Growth Accounting Framework
- Resurrected and churn numbers dominate new user accounts once you reach a sensible point of growth.
- Users who were churning and resurrecting had low friend counts and weren't connected to the great stuff on Facebook.
- Identify a north star metric that aligns with your mission and values.
Operating for Growth
In this section, the speaker emphasizes the importance of identifying a north star metric that aligns with your company's mission and values. He also discusses how driving growth requires focusing on the marginal user rather than power users.
North Star Metric
- Identify a north star metric that aligns with your mission and values.
Focusing on Marginal Users
- Focus on the person who doesn't get a notification in a given day or month.
- Think about the user on the margin when thinking about growth.
Key Tactics for Growth
In this section, the speaker discusses important tactics for growth and how to overcome barriers to growth.
Internationalization
- Facebook internationalized too late.
- Knocking down barriers is often important for growth.
- Expanding beyond colleges to high schools was a company-shaking moment.
- The growth team focused on getting users to the magic moment and internationalization.
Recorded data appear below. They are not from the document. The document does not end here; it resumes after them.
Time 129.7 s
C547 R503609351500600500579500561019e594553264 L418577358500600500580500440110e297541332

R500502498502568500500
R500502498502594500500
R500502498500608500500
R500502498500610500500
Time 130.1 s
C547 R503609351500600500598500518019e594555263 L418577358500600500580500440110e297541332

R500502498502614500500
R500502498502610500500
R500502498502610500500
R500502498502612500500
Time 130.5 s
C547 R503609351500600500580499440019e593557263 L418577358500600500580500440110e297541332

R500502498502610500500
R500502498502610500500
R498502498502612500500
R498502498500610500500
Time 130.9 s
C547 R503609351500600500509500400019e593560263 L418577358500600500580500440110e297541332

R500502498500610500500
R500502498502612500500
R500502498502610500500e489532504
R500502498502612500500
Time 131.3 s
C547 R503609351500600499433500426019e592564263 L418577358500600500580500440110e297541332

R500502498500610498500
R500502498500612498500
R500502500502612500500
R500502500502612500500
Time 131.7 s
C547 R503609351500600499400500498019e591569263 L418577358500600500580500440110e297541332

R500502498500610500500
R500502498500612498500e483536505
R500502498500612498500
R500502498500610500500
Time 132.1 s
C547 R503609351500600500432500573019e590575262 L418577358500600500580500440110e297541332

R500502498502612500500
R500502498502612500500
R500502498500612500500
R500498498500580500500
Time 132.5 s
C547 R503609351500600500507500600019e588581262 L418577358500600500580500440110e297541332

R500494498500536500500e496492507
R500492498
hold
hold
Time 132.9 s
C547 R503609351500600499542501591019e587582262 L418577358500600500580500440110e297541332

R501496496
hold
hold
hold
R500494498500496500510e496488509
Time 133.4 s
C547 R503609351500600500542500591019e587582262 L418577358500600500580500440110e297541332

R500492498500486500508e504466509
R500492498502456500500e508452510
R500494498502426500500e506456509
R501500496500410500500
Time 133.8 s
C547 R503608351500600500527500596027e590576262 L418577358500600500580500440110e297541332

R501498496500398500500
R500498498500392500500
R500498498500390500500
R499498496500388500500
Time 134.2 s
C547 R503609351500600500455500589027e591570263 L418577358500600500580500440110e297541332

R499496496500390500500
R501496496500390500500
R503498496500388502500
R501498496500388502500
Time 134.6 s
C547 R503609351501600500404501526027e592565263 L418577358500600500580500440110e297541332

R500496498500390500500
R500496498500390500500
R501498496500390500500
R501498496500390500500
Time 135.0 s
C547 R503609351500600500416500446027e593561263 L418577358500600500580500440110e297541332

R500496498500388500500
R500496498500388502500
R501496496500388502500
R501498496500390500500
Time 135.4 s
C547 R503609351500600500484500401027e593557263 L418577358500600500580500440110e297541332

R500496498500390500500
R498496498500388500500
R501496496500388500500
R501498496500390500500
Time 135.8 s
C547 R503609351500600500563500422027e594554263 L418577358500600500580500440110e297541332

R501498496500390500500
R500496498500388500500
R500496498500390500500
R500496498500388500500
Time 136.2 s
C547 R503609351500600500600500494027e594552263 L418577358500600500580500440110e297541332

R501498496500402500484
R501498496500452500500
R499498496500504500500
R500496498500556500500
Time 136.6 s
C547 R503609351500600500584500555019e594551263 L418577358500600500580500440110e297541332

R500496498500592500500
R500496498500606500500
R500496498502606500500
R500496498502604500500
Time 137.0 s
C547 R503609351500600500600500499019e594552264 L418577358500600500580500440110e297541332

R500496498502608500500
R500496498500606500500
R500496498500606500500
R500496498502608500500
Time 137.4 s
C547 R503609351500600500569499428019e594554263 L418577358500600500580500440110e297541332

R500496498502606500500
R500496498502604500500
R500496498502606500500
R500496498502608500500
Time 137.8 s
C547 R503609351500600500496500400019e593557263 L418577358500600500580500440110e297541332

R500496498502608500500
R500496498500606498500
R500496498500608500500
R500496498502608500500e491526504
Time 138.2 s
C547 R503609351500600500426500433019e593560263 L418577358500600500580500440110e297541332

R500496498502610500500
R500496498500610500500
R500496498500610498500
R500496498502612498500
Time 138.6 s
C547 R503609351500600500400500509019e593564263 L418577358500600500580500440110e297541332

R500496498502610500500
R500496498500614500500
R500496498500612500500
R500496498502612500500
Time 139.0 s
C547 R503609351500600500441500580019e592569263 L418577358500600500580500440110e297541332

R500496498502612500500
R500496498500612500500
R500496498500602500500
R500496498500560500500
Marginal User and North Star
- Have a north star and know the magic moment that will deliver on that metric.
- Think about the marginal user, not just yourself.
Importance of Marketing
- Marketers are not useless; build it and they will come is not true.
- The growth of Pinterest was driven by marketing.
Importance of Leadership
- Everything has to come from the top.
Conclusion
The speaker emphasizes the importance of having a clear strategy, knocking down barriers, focusing on the marginal user, investing in marketing, and having strong leadership in order to achieve sustainable growth.
Building a Scalable Translation Infrastructure
In this section, the speaker talks about how they built a scalable translation infrastructure that enabled them to attack all languages and be ready for where the future is going.
Prioritizing the Right Languages
- The team prioritized French, Italian, German, and Spanish as the big four languages.
- They focused on building something that would enable them to scale and attack all of the languages.
- Building for where the world is today is an easy mistake to make.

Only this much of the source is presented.